- Specialty: Endocrinology
- Symptoms: bruising, petechiae, hematomas, oozing of blood at surgical or puncture sites, stomach pains, cartilage calcification, and severe malformation of developing bone or deposition of insoluble calcium salts in the walls of arteries.
- Causes: insufficient dietary vitamin K_{1} or vitamin K_{2} or both
- Medication: phytonadione

= Vitamin K deficiency =

Vitamin K deficiency results from insufficient dietary vitamin K_{1} or vitamin K_{2} or both.

==Signs and symptoms==
Symptoms include bruising, petechiae, and hematomas.

Vitamin K is changed to its active form in the liver by the enzyme vitamin K epoxide reductase.

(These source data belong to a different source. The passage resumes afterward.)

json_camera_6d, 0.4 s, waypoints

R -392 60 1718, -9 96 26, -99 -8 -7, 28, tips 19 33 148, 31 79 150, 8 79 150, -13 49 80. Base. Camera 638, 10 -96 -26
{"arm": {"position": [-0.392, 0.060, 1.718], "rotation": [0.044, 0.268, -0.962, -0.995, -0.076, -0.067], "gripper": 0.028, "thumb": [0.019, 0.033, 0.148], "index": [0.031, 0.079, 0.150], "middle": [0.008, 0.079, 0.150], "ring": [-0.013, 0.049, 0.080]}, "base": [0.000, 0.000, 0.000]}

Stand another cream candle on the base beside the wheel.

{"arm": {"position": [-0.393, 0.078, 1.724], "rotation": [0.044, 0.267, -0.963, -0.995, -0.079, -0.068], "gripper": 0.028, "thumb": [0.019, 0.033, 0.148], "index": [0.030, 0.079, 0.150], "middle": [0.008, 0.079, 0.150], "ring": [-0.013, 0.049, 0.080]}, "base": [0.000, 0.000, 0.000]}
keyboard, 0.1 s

Activated vitamin K is then used to gamma carboxylate (and thus activate) certain enzymes involved in coagulation: Factors II, VII, IX, X, and protein C and protein S. The inability to activate the clotting cascade via these factors leads to the bleeding symptoms mentioned above.

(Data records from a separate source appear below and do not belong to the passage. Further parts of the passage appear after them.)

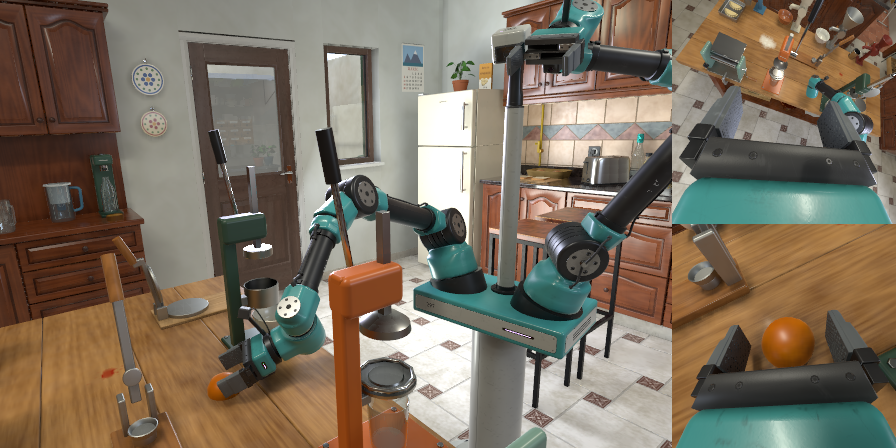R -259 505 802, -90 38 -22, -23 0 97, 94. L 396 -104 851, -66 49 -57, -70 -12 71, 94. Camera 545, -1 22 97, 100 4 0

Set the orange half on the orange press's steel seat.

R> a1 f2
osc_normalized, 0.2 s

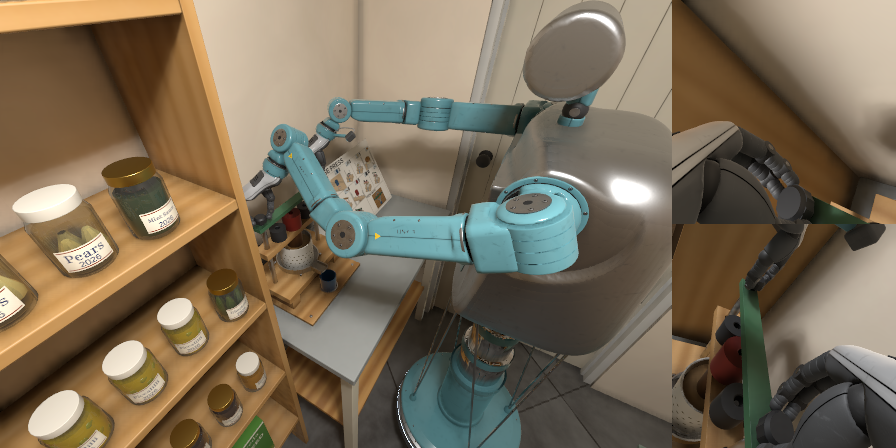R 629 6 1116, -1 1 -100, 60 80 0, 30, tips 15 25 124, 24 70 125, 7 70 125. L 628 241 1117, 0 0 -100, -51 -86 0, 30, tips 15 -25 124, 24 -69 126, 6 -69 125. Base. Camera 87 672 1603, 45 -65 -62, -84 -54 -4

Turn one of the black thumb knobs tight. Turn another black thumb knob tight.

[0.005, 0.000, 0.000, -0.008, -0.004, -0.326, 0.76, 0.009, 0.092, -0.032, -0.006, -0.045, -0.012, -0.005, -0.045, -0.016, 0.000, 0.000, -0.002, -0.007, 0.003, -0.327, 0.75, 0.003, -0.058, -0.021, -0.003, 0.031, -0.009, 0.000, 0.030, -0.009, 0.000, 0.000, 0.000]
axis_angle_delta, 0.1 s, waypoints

Notably, when one examines the lab values in vitamin K deficiency [see below] the prothrombin time is elevated, but the partial thromboplastin time is normal or only mildly prolonged. The deficiency leads to decreased activity in the intrinsic pathway (F-IX) factors, monitored by PTT, and the extrinsic pathway (F-VII) which PT monitors. However, factor VII has the shortest half-life of all the factors carboxylated by vitamin K; therefore, when deficient, it is the PT that rises first, since the activated Factor VII is the first to "disappear." In later stages of deficiency, the other factors (which have longer half-lives) can "catch up," and the PTT also rises.

==Cause==
Vitamin K_{1}-deficiency may occur by disturbed intestinal uptake (such as would occur in a bile duct obstruction), by therapeutic or accidental intake of a vitamin K_{1}-antagonist such as warfarin, or, very rarely, by nutritional vitamin K_{1} deficiency. As a result, Gla-residues are inadequately formed and the Gla-proteins are insufficiently active.

==Epidemiology==
The prevalence of vitamin K deficiency varies by geographic region. For infants in the United States, vitamin K_{1} deficiency without bleeding may occur in as many as 50% of infants younger than 5 days old, with the classic hemorrhagic disease occurring in 0.25-1.7% of infants. Therefore, the Committee on Nutrition of the American Academy of Pediatrics recommends that 0.5 to 1.0 mg vitamin K_{1} be administered to all newborns shortly after birth.

Postmenopausal and elderly women in Thailand have a high risk of vitamin K_{2} deficiency, compared with the normal value of young, reproductive females.
Current dosage recommendations for vitamin K may be too low. The deposition of calcium in soft tissues, including arterial walls, is quite common, especially in those who have atherosclerosis, suggesting that vitamin K deficiency is more common than previously thought.

Because colonic bacteria synthesize a significant portion of the vitamin K required for human needs, individuals with disruptions to or insufficient amounts of these bacteria can be at risk for vitamin K deficiency. As mentioned above, newborns fit into this category, as their colons are frequently not adequately colonized in the first five to seven days of life. Another at-risk population comprises those individuals on any long-term antibiotic therapy, as this can diminish the population of normal gut flora.